Top 10 Protein Sources For Vegetarians And Vegans


 Proteins are the building blocks of our organism. They break down into amino acids in the body that help cell repair and growth. You probably know that animal products such as dairy, eggs and meat are fine sources of protein. But they can also be high in cholesterol and saturated fat. And what about meat haters or even vegetarians? They do not take any of these protein full foods. Does it mean they cannot receive the essential amount of protein? Of course not. What you should know is that you do not need to eat cheese or meat to get enough protein. Here are 10 good vegan sources, taking longer than carbohydrates to digest, helping you feel fuller on fewer calories for longer. Just add them to your diet today.

Legume family foods

They are good sources of vegetarian protein with no exception: One cup contains 8 grams—about the same as one cup of milk. If you do not like peas like a side dish, try blending them along with Parmesan cheese, fresh mint, olive oil, toasted pine nuts and serve over linguine. Sure it will become one of your all-time favorite meals without meat.


Most grains contain a very little amount of protein, but quinoa—it is a seed—is unique because it contains more than 7 grams per cup, including all those essential amino acids that the body needs for repair and growth, but cannot produce on its own. Because of that, quinoa often is called as a perfect protein. You can add quinoa to vegetarian chili or soup during winter, or serve with fruit and brown sugar as a hot cereal on breakfast, or toss with a vinaigrette and vegetables to make a fresh summer salad.

 Nuts and nut butter

All nuts can be a valuable part of a plant-based diet because of containing both protein and healthy fats. But because pistachios, ashews and almonds are high in calories- 150 calories and 6 or 7 grams of protein per ounce—choose ones that are dry roasted or raw. Almond butter like nut butters, and peanut, are also a great way to get protein. Instead of choosing ones with lots of added sugar or hydrogenated oils look for ones with as few ingredients as possible. Just salt maybe and nuts.


There are many different kinds of beans— white, black, heirloom, pinto, and so on. One thing that all beans have in common is their high level of protein.
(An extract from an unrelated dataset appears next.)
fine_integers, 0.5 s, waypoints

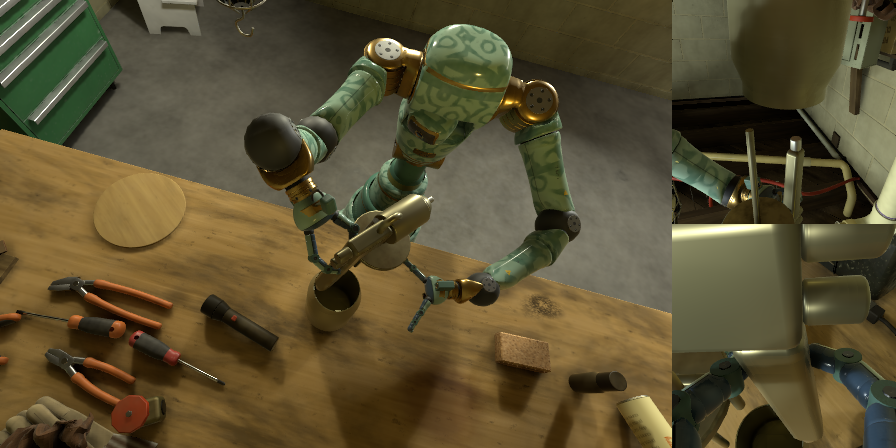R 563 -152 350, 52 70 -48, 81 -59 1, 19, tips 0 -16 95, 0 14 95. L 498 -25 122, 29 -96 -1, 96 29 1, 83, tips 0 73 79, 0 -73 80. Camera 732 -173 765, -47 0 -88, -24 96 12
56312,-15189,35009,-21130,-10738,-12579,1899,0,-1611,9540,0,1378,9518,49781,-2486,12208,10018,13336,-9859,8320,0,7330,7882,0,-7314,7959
For example, two cups of kidney beans contain about 27 grams almost the same as a Big Mac containing 25.5 grams. If you are lazy to buy dried ones needing soaking for overnight before cooking, that is not a problem. It is also perfect and even much easier to buy them canned, and then heat them up over the stove after rinsing them.

Garbanzo beans

These legumes also known as chickpeas can be pureed into a hummus, tossed into salads, or salted and fried as a crispy snack. Just toss a can of garbanzo beans in the blender with some tahini and some herbs or walnut oil and it is ready to go.


Not keen of meat substitutes? Get your dish served of soy the way it appears in nature: still in the pod straight from the soybean. Per half cup of boiled edamame contains 8 grams of protein and can be served cold or hot and sprinkled with salt.

Chia Seeds

Chia seeds

The same plant that is used to make Chia Pet products is an easy way to gain protein and fiber to almost all recipes. They take on a gelatinous texture and plump up while soaked in a liquid, forming a rich treat like creamy pudding.

Leafy greens

Vegetables do contain significant amount of protein along with lots of heart-healthy fiber and antioxidants. If you eat a lot of vegetables and a wide range of different types of vegetables you will certainly add up a good amount of amino acids.

Hemp milk

It is also a dairy-free product that can add protein to your diet, and it is much lower in calories than skim milk.


Looks like duck meat and tastes like chicken. It is loaded with protein made from wheat gluten, seasoned with salt and savory flavors. It can be popular meat substitute for vegetarians.